Backing up for individuals and home offices

In the previous article, I wrote on backing up I wrote about how to and what to backup if you are a micro business. Here I want to go into what I believe is needed if you have only 1 to 3 computers to backup. Much of the information is the same, so please excuse the redundancy.

The #1 item I replace on computers is the hard drive, it is a mechanical device and fails. The #2 device is the power supply.

Without a copy / backup of your data, you will lose something and regret it. Yes, I can send off the drive to a “clean” room to recover data. As a rule of thumb it will cost about $1,000 to get your data back, and that is not guaranteed.

You can backup to another computer (I don’t recommend this), a high capacity USB drive ( I also don’t recommend that), an external drive, a Windows Home Server, or a NAS device. You can “copy” via drag and drop or use a backup software program.

The Windows 7 built in backup is easy and flexible compared to the Vista one. If you still use XP, I have a complete article over here

To get to the Windows 7 backup just click on the Windows icon in the lower left of the screen and type “backup” in the Search box. Out of what appears in the list should be “Backup and Restore” under the “Programs” heading. Once open click on the “Setup Backup” text and begin. By default it finds your hard drives, mapped drives (drives connected to another computer, server or NAS) and any burners you have.

The next screen has two selections, “Let Windows Choose” or “Let Me Choose”, if you want to know what Windows selects automatically click on the blue text “How does Windows choose what files to backup?” Here is what it currently states.
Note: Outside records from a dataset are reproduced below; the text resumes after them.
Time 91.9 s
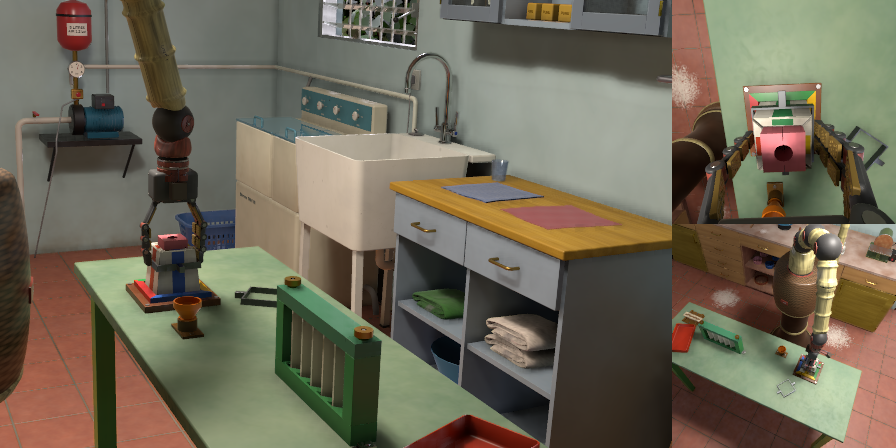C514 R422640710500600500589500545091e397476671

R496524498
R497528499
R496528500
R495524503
If you let Windows choose what is backed up, the following items are included in your backup:
•    Data files that are saved in libraries, on the desktop, and in default Windows folders for all people with a user account on the computer.
o    Only local files in libraries are included in the backup. If you have files in a library that are saved on a drive located on a different computer on a network, on the Internet, on the same drive that you are saving the backup on, or on a drive that is not formatted using the NTFS file system, they aren’t included in the backup.
o    Default Windows folders include AppData, Contacts, Desktop, Downloads, Favorites, Links, Saved Games, and Searches.
•    If the drive you are saving your backup on is formatted using the NTFS file system and has enough disk space, a system image of your programs, Windows, and all drivers and registry settings are also included in the backup. This image can be used to restore the contents of your computer if your hard drive or computer stops working.

As you can read, this is a lot of stuff, however, it won’t save information stored in locations that are not “default Windows folders”.

If you choose to select the folders yourself, make sure to get the main folders listed above, EXCEPT, I do not recommend getting the entire “AppData” folder, it can be huge. If you are an individual I don’t see the need to backup the “LocalLow” or “Roaming” folders under AppData, businesses, especially with a Domain, should back this up. Under the AppData/Local folder you will need to backup as appropriate, the Windows Live folder (if you use it). If you use Outlook, you will need to backup the entire C:\Users\User Name\AppData\Local\Microsoft\Outlook folder.
After you select the folders or use the Windows default you simply follow the directions to complete the process. As the backup is running you can see the status, also notice in the middle of the window that is automatically schedules it for you.

The disadvantage of a weekly backup is what you created, updated and received since then. If you backup on Sunday and the hard drive crashes or laptop is lost on Saturday, then all that you have done in the last week is gone.

This is why, if you have an “Important” PC (and I don’t know of too many that are not important) make sure it has RAID 1 (mirrored hard drives), just spend the money. Most inexpensive computers or laptops do not support RAID; you need to check with the manufacturer or the maker of the motherboard. If you really want your data, I highly recommend you extra money on a system, the motherboards cost $50 more (on up), and an extra hard drive is about $75. For that small amount the vast majority of the time, if a hard drive fails, you have the information on another drive and you keep chugging along while you or your IT company order a replacement drive.

If you only have one computer, Seagate and Western Digital make external drives with built in backup software, buy 2 or 3 of the same model, connect them to your computer and let them run their backup. Rotate the drives weekly, that way you have files up to 3 weeks old, in case you deleted one that you need. Put the drives that are not in use into a fire resistant safe.

DO NOT USE THE EXTERNAL DRIVE AS YOUR STORAGE DRIVE! Use it as a backup so the data is on your laptop or computer AND the external drive. If you do, then you don’t have a backup.

If you have 2 to 10 computing devices in your home, and they have important data (pictures, videos, documents, databases, emails) get a Windows Home Server (WHS) and have them backed up to it. A WHS cost about the same as a regular PC, it makes image backups of each PC on the network, is shares data easily. Here is a link to an article I wrote on the virtues of a WHS, remember this article is from 2009, my new one is bigger and faster, however the features are the same.

If you prefer, there are also Network Attached Storage (NAS) Devices that are inexpensive. They normally have multiple drives in a RAID format, and most also have backup software that you install on your PC or laptop. I personally use the QNAP and the IOMEGA systems.

Until we meet again, have a virus free week!